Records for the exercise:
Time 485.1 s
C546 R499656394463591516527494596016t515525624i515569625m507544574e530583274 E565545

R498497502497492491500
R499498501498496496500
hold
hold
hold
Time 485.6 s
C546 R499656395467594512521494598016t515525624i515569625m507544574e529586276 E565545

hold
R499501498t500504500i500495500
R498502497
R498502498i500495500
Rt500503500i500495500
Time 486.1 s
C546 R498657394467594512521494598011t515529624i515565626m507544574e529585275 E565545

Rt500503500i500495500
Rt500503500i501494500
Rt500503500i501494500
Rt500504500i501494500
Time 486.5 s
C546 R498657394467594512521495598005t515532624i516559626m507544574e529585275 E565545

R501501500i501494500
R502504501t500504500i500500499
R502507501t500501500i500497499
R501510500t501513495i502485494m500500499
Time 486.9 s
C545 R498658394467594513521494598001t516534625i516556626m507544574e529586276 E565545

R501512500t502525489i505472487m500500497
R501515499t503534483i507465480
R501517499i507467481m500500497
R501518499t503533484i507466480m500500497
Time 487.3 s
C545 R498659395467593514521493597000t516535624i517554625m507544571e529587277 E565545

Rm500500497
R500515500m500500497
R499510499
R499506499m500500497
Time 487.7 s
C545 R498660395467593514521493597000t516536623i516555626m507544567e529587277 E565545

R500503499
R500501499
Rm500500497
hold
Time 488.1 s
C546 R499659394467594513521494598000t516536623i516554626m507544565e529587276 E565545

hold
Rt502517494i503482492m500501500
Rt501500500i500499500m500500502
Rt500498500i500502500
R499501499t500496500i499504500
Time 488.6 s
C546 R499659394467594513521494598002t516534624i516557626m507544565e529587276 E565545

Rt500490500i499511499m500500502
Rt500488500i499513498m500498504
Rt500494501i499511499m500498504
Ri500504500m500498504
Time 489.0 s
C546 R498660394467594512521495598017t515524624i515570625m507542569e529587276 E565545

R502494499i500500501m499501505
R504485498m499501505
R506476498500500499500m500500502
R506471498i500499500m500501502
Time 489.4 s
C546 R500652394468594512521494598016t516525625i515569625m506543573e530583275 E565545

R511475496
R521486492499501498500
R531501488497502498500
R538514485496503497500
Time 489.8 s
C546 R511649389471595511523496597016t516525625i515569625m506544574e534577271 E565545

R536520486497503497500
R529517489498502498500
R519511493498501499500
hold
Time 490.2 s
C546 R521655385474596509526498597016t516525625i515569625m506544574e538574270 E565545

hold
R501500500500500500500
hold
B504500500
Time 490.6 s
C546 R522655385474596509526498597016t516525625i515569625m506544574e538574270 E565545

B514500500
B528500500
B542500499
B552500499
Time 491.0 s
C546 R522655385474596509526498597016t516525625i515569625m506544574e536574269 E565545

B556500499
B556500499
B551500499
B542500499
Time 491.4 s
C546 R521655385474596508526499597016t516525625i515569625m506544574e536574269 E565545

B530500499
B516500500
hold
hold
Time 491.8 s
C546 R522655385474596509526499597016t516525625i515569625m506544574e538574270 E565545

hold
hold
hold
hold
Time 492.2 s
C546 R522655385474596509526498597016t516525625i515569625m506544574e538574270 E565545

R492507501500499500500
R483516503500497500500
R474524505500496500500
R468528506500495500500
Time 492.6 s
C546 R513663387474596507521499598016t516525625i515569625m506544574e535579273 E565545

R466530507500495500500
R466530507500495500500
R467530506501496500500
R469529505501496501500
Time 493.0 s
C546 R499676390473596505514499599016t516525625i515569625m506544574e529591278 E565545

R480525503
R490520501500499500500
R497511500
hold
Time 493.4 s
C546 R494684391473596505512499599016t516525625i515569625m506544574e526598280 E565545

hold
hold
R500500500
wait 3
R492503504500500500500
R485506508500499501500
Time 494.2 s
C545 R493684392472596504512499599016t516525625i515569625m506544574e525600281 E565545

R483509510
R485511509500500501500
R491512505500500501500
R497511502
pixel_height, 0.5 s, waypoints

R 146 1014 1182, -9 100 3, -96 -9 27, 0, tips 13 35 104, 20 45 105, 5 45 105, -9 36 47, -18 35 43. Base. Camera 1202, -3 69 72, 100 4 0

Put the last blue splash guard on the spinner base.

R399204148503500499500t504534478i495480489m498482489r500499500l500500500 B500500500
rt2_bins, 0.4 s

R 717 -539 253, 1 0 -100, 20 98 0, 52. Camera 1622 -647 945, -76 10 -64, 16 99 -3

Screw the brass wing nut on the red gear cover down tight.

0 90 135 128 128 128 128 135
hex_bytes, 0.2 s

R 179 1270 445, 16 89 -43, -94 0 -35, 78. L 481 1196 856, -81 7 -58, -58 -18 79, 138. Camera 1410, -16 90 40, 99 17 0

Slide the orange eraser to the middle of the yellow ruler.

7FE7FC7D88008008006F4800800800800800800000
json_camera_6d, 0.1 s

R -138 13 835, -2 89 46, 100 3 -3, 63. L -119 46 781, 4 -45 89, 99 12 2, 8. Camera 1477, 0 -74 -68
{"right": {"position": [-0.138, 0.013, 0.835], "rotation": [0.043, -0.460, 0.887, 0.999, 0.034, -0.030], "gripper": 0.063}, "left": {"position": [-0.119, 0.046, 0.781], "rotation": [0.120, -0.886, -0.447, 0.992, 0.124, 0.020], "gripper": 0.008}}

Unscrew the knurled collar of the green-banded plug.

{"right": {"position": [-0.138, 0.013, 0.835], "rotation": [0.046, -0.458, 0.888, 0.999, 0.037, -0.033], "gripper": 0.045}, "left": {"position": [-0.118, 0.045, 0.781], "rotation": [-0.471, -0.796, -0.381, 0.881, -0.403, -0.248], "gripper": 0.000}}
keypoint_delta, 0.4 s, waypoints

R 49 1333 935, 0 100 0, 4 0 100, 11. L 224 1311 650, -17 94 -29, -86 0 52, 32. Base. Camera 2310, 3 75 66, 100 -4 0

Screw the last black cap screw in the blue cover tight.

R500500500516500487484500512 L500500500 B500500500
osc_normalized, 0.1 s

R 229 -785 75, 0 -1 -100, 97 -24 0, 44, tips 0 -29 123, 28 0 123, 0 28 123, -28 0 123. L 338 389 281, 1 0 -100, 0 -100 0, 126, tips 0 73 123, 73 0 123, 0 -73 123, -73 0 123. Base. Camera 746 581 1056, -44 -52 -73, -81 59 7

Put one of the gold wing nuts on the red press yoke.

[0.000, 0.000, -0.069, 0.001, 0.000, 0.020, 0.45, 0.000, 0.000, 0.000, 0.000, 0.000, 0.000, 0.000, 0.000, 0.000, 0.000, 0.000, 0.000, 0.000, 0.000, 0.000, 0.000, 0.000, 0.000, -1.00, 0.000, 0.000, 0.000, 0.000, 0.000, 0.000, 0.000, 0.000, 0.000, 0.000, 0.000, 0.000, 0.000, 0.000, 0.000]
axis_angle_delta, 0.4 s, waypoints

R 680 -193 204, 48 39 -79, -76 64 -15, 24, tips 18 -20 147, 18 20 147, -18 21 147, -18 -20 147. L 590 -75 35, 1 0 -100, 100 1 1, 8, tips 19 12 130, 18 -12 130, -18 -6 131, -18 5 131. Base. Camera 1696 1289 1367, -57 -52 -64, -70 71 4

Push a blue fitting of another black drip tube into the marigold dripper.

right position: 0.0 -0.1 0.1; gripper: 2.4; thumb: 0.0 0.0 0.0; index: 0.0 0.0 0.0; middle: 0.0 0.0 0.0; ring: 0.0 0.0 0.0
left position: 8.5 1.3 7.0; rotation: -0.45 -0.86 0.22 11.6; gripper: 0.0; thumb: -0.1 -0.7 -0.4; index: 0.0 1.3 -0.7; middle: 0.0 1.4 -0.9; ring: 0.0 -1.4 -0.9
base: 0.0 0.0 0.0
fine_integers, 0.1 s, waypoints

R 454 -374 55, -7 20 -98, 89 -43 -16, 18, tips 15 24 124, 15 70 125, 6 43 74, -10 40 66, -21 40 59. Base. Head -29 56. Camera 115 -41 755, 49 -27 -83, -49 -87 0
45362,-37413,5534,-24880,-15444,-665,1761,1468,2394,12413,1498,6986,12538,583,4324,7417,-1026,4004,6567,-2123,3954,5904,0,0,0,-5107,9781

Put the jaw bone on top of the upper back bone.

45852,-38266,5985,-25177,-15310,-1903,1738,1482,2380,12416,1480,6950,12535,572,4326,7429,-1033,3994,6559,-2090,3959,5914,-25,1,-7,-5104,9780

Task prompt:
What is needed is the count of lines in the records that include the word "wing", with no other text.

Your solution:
2